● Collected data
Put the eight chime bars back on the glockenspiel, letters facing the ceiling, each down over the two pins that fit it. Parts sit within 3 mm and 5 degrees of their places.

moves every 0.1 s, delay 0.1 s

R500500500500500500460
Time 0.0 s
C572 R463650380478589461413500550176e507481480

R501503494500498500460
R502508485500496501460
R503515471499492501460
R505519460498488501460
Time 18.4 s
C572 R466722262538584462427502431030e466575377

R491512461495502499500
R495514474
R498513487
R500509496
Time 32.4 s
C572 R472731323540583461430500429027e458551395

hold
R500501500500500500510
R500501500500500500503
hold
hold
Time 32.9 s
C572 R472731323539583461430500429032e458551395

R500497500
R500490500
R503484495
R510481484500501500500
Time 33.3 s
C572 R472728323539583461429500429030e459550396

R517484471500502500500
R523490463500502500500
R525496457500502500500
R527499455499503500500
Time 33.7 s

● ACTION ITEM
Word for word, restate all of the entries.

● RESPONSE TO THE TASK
Put the eight chime bars back on the glockenspiel, letters facing the ceiling, each down over the two pins that fit it. Parts sit within 3 mm and 5 degrees of their places.

moves every 0.1 s, delay 0.1 s

R500500500500500500460
Time 0.0 s
C572 R463650380478589461413500550176e507481480

R501503494500498500460
R502508485500496501460
R503515471499492501460
R505519460498488501460
Time 18.4 s
C572 R466722262538584462427502431030e466575377

R491512461495502499500
R495514474
R498513487
R500509496
Time 32.4 s
C572 R472731323540583461430500429027e458551395

hold
R500501500500500500510
R500501500500500500503
hold
hold
Time 32.9 s
C572 R472731323539583461430500429032e458551395

R500497500
R500490500
R503484495
R510481484500501500500
Time 33.3 s
C572 R472728323539583461429500429030e459550396

R517484471500502500500
R523490463500502500500
R525496457500502500500
R527499455499503500500
Time 33.7 s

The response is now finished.